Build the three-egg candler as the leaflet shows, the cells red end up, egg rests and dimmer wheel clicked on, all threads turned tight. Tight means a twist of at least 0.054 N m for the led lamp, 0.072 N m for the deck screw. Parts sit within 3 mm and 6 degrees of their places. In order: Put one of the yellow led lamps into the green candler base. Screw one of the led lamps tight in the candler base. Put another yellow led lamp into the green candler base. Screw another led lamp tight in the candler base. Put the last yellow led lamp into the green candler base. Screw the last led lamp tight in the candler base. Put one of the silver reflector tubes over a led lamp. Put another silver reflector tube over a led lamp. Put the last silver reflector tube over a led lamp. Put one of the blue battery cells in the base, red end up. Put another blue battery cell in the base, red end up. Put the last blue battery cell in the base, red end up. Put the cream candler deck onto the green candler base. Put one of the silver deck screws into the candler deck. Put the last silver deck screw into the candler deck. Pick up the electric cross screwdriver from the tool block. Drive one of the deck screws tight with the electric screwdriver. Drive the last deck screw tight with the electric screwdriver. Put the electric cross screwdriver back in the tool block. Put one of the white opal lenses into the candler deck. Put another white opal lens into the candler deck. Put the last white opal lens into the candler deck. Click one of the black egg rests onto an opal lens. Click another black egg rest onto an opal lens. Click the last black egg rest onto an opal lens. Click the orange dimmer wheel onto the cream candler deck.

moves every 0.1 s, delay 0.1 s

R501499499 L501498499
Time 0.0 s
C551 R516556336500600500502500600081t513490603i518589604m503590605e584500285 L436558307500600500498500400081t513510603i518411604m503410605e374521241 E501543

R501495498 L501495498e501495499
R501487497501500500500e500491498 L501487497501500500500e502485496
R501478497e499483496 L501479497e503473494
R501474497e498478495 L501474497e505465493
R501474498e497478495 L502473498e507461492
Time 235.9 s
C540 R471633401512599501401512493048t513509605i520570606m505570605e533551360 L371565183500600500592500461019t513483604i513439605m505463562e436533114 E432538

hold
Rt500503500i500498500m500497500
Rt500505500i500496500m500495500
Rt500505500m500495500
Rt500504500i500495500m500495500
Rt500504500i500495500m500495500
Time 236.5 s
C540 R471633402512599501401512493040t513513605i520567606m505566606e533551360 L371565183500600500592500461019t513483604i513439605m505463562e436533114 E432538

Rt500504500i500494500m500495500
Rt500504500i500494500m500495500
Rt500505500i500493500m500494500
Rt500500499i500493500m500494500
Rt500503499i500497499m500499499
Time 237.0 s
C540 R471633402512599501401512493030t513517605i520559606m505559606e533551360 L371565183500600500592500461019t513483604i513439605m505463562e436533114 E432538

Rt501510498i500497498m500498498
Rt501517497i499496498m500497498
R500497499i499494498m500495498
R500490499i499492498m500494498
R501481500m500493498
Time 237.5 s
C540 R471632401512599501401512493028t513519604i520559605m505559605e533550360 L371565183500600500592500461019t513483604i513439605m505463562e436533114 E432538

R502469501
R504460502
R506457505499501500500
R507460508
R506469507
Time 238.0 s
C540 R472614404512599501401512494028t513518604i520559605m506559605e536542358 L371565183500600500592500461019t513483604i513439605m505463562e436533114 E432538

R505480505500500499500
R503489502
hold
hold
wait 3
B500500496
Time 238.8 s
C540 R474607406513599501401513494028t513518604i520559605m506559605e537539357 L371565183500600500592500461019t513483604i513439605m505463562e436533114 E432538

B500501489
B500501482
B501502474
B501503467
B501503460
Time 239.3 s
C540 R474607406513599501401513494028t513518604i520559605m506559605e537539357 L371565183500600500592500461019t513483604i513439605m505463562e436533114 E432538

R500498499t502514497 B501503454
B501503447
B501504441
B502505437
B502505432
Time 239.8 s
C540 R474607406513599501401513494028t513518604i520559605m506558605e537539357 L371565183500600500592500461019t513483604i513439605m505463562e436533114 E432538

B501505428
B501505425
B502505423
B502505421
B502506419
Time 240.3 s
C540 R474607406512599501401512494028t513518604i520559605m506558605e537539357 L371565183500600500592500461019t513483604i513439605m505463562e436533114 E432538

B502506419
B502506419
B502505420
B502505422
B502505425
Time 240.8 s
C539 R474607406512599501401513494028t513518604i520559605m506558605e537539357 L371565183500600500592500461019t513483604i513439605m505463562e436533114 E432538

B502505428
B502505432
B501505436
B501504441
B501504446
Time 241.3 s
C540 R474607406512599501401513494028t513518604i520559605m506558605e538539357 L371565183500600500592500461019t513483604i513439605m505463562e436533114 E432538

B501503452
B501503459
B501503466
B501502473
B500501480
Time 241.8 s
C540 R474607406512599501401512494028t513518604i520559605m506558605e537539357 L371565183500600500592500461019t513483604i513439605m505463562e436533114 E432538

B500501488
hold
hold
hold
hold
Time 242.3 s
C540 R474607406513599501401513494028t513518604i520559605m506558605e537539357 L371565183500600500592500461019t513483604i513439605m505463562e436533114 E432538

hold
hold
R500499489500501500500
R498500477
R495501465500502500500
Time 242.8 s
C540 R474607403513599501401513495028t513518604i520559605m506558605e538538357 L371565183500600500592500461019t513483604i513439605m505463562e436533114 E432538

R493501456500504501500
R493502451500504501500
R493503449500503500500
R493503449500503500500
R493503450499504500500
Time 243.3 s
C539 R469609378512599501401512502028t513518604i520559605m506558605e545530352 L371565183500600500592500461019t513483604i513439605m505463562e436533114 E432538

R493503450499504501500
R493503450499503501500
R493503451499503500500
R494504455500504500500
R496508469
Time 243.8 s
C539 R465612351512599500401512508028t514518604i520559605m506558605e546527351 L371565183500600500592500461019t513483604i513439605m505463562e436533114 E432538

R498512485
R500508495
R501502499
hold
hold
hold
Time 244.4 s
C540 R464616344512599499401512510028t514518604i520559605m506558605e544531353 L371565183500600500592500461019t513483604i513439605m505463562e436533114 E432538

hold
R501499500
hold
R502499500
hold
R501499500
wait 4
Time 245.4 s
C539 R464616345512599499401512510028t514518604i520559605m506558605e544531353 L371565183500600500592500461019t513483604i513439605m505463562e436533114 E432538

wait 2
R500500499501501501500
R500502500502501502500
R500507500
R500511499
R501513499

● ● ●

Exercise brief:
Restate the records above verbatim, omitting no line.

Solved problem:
Build the three-egg candler as the leaflet shows, the cells red end up, egg rests and dimmer wheel clicked on, all threads turned tight. Tight means a twist of at least 0.054 N m for the led lamp, 0.072 N m for the deck screw. Parts sit within 3 mm and 6 degrees of their places. In order: Put one of the yellow led lamps into the green candler base. Screw one of the led lamps tight in the candler base. Put another yellow led lamp into the green candler base. Screw another led lamp tight in the candler base. Put the last yellow led lamp into the green candler base. Screw the last led lamp tight in the candler base. Put one of the silver reflector tubes over a led lamp. Put another silver reflector tube over a led lamp. Put the last silver reflector tube over a led lamp. Put one of the blue battery cells in the base, red end up. Put another blue battery cell in the base, red end up. Put the last blue battery cell in the base, red end up. Put the cream candler deck onto the green candler base. Put one of the silver deck screws into the candler deck. Put the last silver deck screw into the candler deck. Pick up the electric cross screwdriver from the tool block. Drive one of the deck screws tight with the electric screwdriver. Drive the last deck screw tight with the electric screwdriver. Put the electric cross screwdriver back in the tool block. Put one of the white opal lenses into the candler deck. Put another white opal lens into the candler deck. Put the last white opal lens into the candler deck. Click one of the black egg rests onto an opal lens. Click another black egg rest onto an opal lens. Click the last black egg rest onto an opal lens. Click the orange dimmer wheel onto the cream candler deck.

moves every 0.1 s, delay 0.1 s

R501499499 L501498499
Time 0.0 s
C551 R516556336500600500502500600081t513490603i518589604m503590605e584500285 L436558307500600500498500400081t513510603i518411604m503410605e374521241 E501543

R501495498 L501495498e501495499
R501487497501500500500e500491498 L501487497501500500500e502485496
R501478497e499483496 L501479497e503473494
R501474497e498478495 L501474497e505465493
R501474498e497478495 L502473498e507461492
Time 235.9 s
C540 R471633401512599501401512493048t513509605i520570606m505570605e533551360 L371565183500600500592500461019t513483604i513439605m505463562e436533114 E432538

hold
Rt500503500i500498500m500497500
Rt500505500i500496500m500495500
Rt500505500m500495500
Rt500504500i500495500m500495500
Rt500504500i500495500m500495500
Time 236.5 s
C540 R471633402512599501401512493040t513513605i520567606m505566606e533551360 L371565183500600500592500461019t513483604i513439605m505463562e436533114 E432538

Rt500504500i500494500m500495500
Rt500504500i500494500m500495500
Rt500505500i500493500m500494500
Rt500500499i500493500m500494500
Rt500503499i500497499m500499499
Time 237.0 s
C540 R471633402512599501401512493030t513517605i520559606m505559606e533551360 L371565183500600500592500461019t513483604i513439605m505463562e436533114 E432538

Rt501510498i500497498m500498498
Rt501517497i499496498m500497498
R500497499i499494498m500495498
R500490499i499492498m500494498
R501481500m500493498
Time 237.5 s
C540 R471632401512599501401512493028t513519604i520559605m505559605e533550360 L371565183500600500592500461019t513483604i513439605m505463562e436533114 E432538

R502469501
R504460502
R506457505499501500500
R507460508
R506469507
Time 238.0 s
C540 R472614404512599501401512494028t513518604i520559605m506559605e536542358 L371565183500600500592500461019t513483604i513439605m505463562e436533114 E432538

R505480505500500499500
R503489502
hold
hold
wait 3
B500500496
Time 238.8 s
C540 R474607406513599501401513494028t513518604i520559605m506559605e537539357 L371565183500600500592500461019t513483604i513439605m505463562e436533114 E432538

B500501489
B500501482
B501502474
B501503467
B501503460
Time 239.3 s
C540 R474607406513599501401513494028t513518604i520559605m506559605e537539357 L371565183500600500592500461019t513483604i513439605m505463562e436533114 E432538

R500498499t502514497 B501503454
B501503447
B501504441
B502505437
B502505432
Time 239.8 s
C540 R474607406513599501401513494028t513518604i520559605m506558605e537539357 L371565183500600500592500461019t513483604i513439605m505463562e436533114 E432538

B501505428
B501505425
B502505423
B502505421
B502506419
Time 240.3 s
C540 R474607406512599501401512494028t513518604i520559605m506558605e537539357 L371565183500600500592500461019t513483604i513439605m505463562e436533114 E432538

B502506419
B502506419
B502505420
B502505422
B502505425
Time 240.8 s
C539 R474607406512599501401513494028t513518604i520559605m506558605e537539357 L371565183500600500592500461019t513483604i513439605m505463562e436533114 E432538

B502505428
B502505432
B501505436
B501504441
B501504446
Time 241.3 s
C540 R474607406512599501401513494028t513518604i520559605m506558605e538539357 L371565183500600500592500461019t513483604i513439605m505463562e436533114 E432538

B501503452
B501503459
B501503466
B501502473
B500501480
Time 241.8 s
C540 R474607406512599501401512494028t513518604i520559605m506558605e537539357 L371565183500600500592500461019t513483604i513439605m505463562e436533114 E432538

B500501488
hold
hold
hold
hold
Time 242.3 s
C540 R474607406513599501401513494028t513518604i520559605m506558605e537539357 L371565183500600500592500461019t513483604i513439605m505463562e436533114 E432538

hold
hold
R500499489500501500500
R498500477
R495501465500502500500
Time 242.8 s
C540 R474607403513599501401513495028t513518604i520559605m506558605e538538357 L371565183500600500592500461019t513483604i513439605m505463562e436533114 E432538

R493501456500504501500
R493502451500504501500
R493503449500503500500
R493503449500503500500
R493503450499504500500
Time 243.3 s
C539 R469609378512599501401512502028t513518604i520559605m506558605e545530352 L371565183500600500592500461019t513483604i513439605m505463562e436533114 E432538

R493503450499504501500
R493503450499503501500
R493503451499503500500
R494504455500504500500
R496508469
Time 243.8 s
C539 R465612351512599500401512508028t514518604i520559605m506558605e546527351 L371565183500600500592500461019t513483604i513439605m505463562e436533114 E432538

R498512485
R500508495
R501502499
hold
hold
hold
Time 244.4 s
C540 R464616344512599499401512510028t514518604i520559605m506558605e544531353 L371565183500600500592500461019t513483604i513439605m505463562e436533114 E432538

hold
R501499500
hold
R502499500
hold
R501499500
wait 4
Time 245.4 s
C539 R464616345512599499401512510028t514518604i520559605m506558605e544531353 L371565183500600500592500461019t513483604i513439605m505463562e436533114 E432538

wait 2
R500500499501501501500
R500502500502501502500
R500507500
R500511499
R501513499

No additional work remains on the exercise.